А в Подлиповке пусто совсем. Ну, не совсем, правда, а — почти совсем. Взять хотя бы Кананыхина того, Прокопия Андреича — мужик, хоть и воевавший, но одичавший. И вообще — партизанского склада. В плену был. Не раз его пытался расшевелить полковник, подбить на военные рассказы, но Сохатый почему-то взбрыкивал, пылая глазами, прошлое вспоминал нехотя, и полковнику начинало казаться, что дед неспроста неразговорчив на темы войны, что не все у него там в порядке… И вообще — подкисленный постоянно сидором своим. Пробейся к такому в приятели, попробуй. Все равно что в нарисованную дверь стучаться.



«И все ж таки, — думал полковник, — повезло: Кананыхин — мужик свой, хоть и задумчивый. Не какой-нибудь краснобай городской. Что его держит в Подлиповке — не пойму. Зацепился небось, как репей. А отцепить некому. На такого лешего разок достаточно взглянуть, чтобы не только войну, а и чего похуже вспомнить».

Далее — Курочкина… Старуха она и есть старуха, что с нее взять. Ни по военной, ни там охотницкой, ни по женской линии не тянет.

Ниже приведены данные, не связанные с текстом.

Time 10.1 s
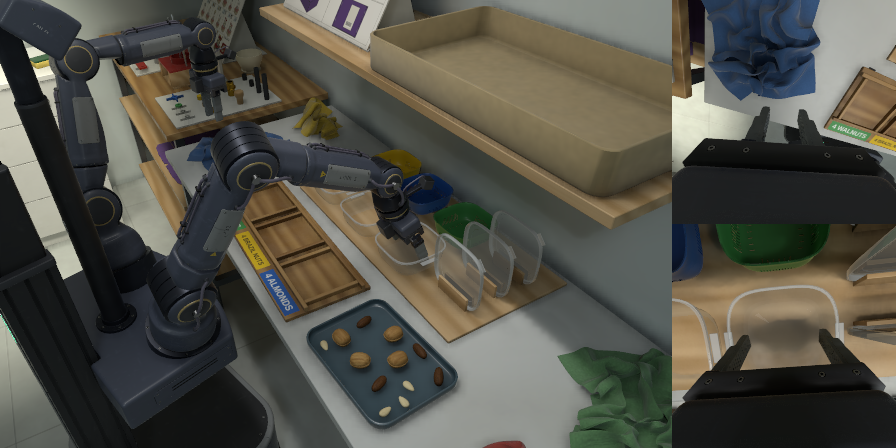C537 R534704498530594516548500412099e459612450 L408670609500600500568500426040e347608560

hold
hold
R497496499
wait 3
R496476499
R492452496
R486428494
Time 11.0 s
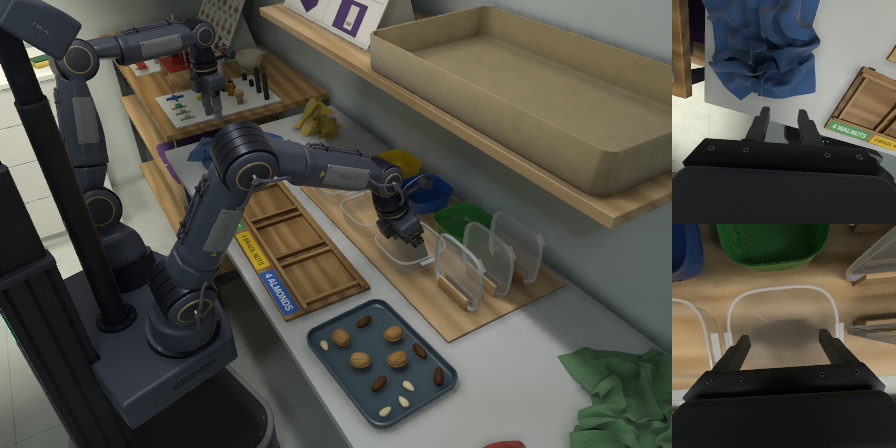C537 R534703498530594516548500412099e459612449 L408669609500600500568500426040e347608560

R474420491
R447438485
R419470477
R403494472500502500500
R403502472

Вся от нее польза — травница. Любую хворобу якобы угомонить способна. Такие о ней слухи остались. Уважал ее Смурыгин за небабью стойкость, верность образу ясизни, деревеньке родительской.

В чем душа плещется, пугало, можно сказать, носатое, а ведь на таких неколебимых русская земля небось стоит. Как на корнях. Оборви — завянет все. Посмотреть со стороны — ее и не видать-то, былинка сухая. А семена разбросала добрые. Только ведь умрет скоро. Не на Кавказе живет — в лесу, в болотах гнилых. Каждое утро на дымок из ее трубы, как на салют победный, смотрит полковник, не нарадуется: жива, старая! А значит, и все вокруг живое.

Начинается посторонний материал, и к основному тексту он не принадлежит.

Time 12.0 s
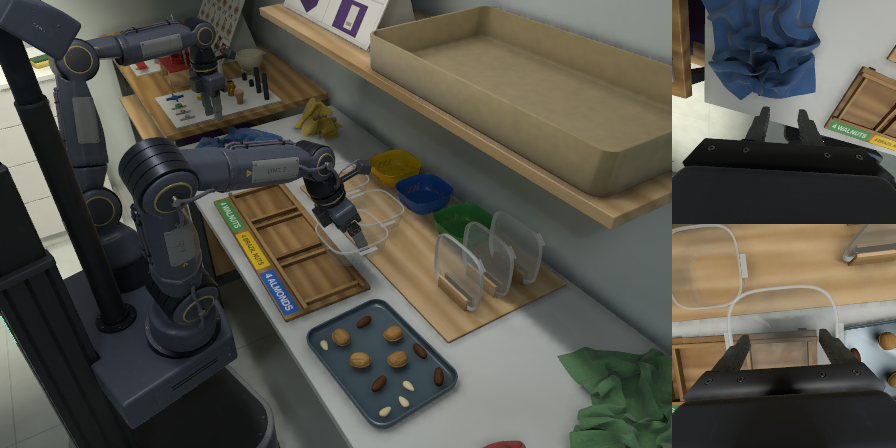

Племянничек у старухи не так давно объявился. Молодой, а с виду замухрышка. Думалось: ну вот, принесла нелегкая еще одного пьянчугу. А малый-то с секретом оказался. Из кожи наружу не вылазит. Живет тихо. Даже как-то слишком уж тихо. Рисовать опять же не на словах умеет. Специалист. Такие специалисты любой тебе документ нарисуют — не подкопаешься. По хозяйству что-то там такое у Курочкиной копошится: тележку наладил, дровца с делянки вывозит помаленьку, картошку на огороде убрал, яблок бесхозных наснимал, теперь на зиму сушат, квасят. С туристами, которые в домах шарят, непритворно схлестнулся, бороденку прожег.

Как-то Смурыгин лейтенанту Лебедеву Парамошину наружность описал. Участковый заинтересовался: познакомь, говорит. Для дела нужно: сличить. Нет ли его во всесоюзном розыске? В портретной, стало быть, галерее уголовной? А когда полковник своими сомнениями с лесником Сохатым поделился, тот подальше послал: «Делать вам не хрена, вот вы и маятесь дурью. Он что, племяш этот, по лесам-берлогам скрывается? Человек в семье живет. Оставьте их в спокое».

И то верно… Выражение лица у художника знакомое: испуганное, как будто сейчас закричит, если поднажать как следует. Где-то встречалось Смурыгину такое выражение лица. Хорошо бы вспомнить. Придется созвать мужиков на телевизор, футбол смотреть. А еще лучше — на день рождения. Благо денек этот не за горами: двадцатого сентября — шестьдесят шесть годиков исполнится.

И разослал полковник Смурыгин, а точнее — разнес устные приглашения подлиповцам.

Приглашения были приняты. И не потому, что выбора не было, а потому что заманчиво. Как свое детство посетить. Слишком давно не сидели за торжественным столом. Парамоша — лет десять. Сохатый — и того больше: все двадцать. А Курочкина — с той непроглядной поры, когда Пашенька-сынок один, без отца с войны возвернулся…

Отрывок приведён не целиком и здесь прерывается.